We went barefooted the year round and wore long shirts split on each side. All of us niggers called all the whites “poor white trash.” The overseer was nothing but poor white trash and the meanest man that ever walked on earth. He never did whip me much ‘couse I was kind of a pet. I worked up to the Big House, but he sho’ did whip then others. Why, one day he was beating my mother, and I was too small to say anything, so my big brother heard her crying and came running, picked up a chunk and that overseer stopped a’beating her. The white boy was holding her on the ground and he was whipping her with a long leather whip. They said they couldn’t teach her no sense and she said “I don’t wanna learn no sense.” The overseer’s name was Charlie Clark. One day he whipped a man until he was bloody as a pig ’cause he went to the mill and stayed too long.
The patroller rode all night and iffen we were caught out later than 10:00 o’clock they would beat us, but we would git each other word by sending a man round way late at night. Always take news by night. Of course the Ku Klux Klan didn’t come ’til after the war. They was something like the patrollers. Never beard of no trouble between the black and whites ’cause them niggers were afraid to resist them.

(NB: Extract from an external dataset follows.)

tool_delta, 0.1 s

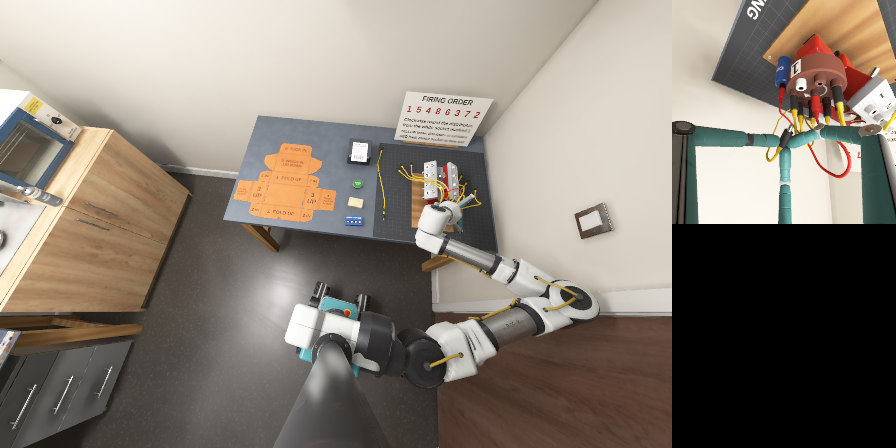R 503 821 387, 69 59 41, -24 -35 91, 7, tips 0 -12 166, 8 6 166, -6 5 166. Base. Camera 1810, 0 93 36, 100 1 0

My biggest job was keeping flies off’n the table up at the Big House. When time come to go in for the day we would out up and dance. I can’t remember any of the songs jest now, but we had some that we sung. We danced a whole lots and jest sung “made up” songs.

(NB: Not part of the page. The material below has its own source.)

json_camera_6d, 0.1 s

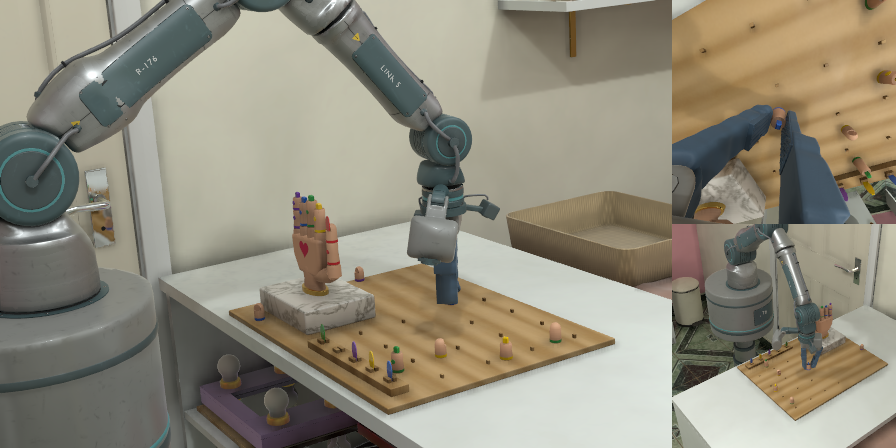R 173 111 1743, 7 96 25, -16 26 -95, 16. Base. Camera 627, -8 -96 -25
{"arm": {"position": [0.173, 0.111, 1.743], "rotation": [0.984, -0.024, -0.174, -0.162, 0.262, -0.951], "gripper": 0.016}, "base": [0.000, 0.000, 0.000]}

Old Master would stay-up to hear us come in. Of course Saturday afternoon was a holiday. We didn’t work no holidays. Master gave us one week off for Christmas, and never worked us on Sunday, unless the “or was in the ditch.” When the slaves got sick we had white doctors, and we would wait on each other. Drink dock root tea. mullin tea and fleaweed tea, but we never wore charms.
I think it’s a good thing that slavery’s over. It ought to been over a good while ago. But its going to be slavery all over again if things don’t git better. But I thank God I’ve been a Christian for 70 years, and now is a member of Tabernacle Baptist Church and deacon of the church, and a Christian ’cause the Bible teaches me to be.
That war was a awful thing. I used to pack them soldiers water on my head, and then I worked at Fort Sill and Fort Dewson in Tennessee. Those Yankees came by nights, got behind those rebels, and took their hams, drove horses in the houses, killed their chickens and ate up the rebels food, but the Yanks didn’t bother us niggers.
When freedom cone old Master called us all in from the fields and told us. “All of you niggers are free as frogs now to go wherever you choose. You are your own man now.” We all continued working for him at $5.00 a month. After the crops were gathered the niggers scattered out. Some went North, and we would say when they went North that they had “crossed the water.”
I never married ’till after the war. Married at my mother’s house ’cause my wife’s mother didn’t let us marry at her house, so I sent Jack Perry after her on a hoss and we had a big dinner, and jest got married.
I am the father of nine children, but jest three is living. One is a dentist in Muskogge, Dr. Andrew Hutson. All of the children are pretty well read. We never had schools for niggers until after slavery.
I think Abraham Lincoln was a great man, but I don’t know much about Jeff Davis. Booker T. Washington was a fine man.